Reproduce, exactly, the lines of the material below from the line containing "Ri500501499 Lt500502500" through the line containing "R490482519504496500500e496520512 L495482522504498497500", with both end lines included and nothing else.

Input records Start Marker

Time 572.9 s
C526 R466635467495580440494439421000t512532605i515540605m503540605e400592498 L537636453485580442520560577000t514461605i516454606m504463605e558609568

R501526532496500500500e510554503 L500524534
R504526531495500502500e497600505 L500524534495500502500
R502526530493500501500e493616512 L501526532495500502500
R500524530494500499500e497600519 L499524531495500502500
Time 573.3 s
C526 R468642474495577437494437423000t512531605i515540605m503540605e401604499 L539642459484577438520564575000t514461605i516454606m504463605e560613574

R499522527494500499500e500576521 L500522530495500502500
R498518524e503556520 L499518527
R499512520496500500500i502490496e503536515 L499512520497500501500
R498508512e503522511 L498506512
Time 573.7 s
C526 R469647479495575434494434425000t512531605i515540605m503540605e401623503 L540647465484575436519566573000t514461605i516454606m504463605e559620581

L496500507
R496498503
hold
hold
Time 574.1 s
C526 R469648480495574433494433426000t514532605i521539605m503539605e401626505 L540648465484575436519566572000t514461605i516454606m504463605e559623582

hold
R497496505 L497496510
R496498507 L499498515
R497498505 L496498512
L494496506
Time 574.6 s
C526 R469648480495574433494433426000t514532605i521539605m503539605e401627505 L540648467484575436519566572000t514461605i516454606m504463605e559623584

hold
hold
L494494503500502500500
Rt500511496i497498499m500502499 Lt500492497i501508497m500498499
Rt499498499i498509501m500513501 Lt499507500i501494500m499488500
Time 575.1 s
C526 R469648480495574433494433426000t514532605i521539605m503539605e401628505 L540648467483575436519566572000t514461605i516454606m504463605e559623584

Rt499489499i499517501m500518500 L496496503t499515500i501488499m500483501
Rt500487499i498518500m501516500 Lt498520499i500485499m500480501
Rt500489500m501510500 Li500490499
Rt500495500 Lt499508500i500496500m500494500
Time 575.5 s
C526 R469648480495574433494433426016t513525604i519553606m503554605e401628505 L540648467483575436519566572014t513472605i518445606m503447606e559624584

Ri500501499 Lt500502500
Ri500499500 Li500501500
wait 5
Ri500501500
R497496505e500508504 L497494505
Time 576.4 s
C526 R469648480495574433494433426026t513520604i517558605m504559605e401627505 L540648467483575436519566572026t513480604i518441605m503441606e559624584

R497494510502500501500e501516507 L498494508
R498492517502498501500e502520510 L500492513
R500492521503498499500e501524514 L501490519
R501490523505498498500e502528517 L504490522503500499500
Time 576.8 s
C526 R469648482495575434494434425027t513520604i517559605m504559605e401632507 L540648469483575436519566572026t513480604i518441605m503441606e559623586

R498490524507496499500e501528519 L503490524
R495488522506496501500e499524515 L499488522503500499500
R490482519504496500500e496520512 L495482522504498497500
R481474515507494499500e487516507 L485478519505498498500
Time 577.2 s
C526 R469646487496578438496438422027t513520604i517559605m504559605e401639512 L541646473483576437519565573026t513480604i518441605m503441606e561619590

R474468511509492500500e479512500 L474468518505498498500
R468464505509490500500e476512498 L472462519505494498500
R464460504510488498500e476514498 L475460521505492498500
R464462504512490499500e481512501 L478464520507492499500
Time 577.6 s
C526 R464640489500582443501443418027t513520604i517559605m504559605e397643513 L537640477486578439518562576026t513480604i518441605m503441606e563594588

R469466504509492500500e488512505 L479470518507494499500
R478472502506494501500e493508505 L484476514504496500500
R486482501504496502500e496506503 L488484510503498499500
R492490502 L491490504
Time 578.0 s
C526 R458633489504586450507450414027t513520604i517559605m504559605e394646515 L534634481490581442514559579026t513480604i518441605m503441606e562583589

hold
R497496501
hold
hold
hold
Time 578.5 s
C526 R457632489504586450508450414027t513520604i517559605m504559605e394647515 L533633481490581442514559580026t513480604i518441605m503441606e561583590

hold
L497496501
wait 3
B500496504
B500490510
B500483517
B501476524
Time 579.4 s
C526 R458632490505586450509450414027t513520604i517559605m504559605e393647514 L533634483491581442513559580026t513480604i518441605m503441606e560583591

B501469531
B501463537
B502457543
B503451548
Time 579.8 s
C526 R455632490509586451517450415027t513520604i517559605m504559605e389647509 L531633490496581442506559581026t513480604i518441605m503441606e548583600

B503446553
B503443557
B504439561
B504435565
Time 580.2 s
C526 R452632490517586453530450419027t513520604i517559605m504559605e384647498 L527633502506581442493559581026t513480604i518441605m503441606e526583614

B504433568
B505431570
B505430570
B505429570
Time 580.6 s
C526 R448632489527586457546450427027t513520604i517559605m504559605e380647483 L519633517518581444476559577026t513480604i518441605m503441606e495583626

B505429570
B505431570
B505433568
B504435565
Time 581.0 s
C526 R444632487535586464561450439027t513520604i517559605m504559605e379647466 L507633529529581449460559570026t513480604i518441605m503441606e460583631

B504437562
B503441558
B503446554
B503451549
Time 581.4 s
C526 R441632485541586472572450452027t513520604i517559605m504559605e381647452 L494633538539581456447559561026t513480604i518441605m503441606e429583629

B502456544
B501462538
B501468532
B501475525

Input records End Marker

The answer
Ri500501499 Lt500502500
Ri500499500 Li500501500
wait 5
Ri500501500
R497496505e500508504 L497494505
Time 576.4 s
C526 R469648480495574433494433426026t513520604i517558605m504559605e401627505 L540648467483575436519566572026t513480604i518441605m503441606e559624584

R497494510502500501500e501516507 L498494508
R498492517502498501500e502520510 L500492513
R500492521503498499500e501524514 L501490519
R501490523505498498500e502528517 L504490522503500499500
Time 576.8 s
C526 R469648482495575434494434425027t513520604i517559605m504559605e401632507 L540648469483575436519566572026t513480604i518441605m503441606e559623586

R498490524507496499500e501528519 L503490524
R495488522506496501500e499524515 L499488522503500499500
R490482519504496500500e496520512 L495482522504498497500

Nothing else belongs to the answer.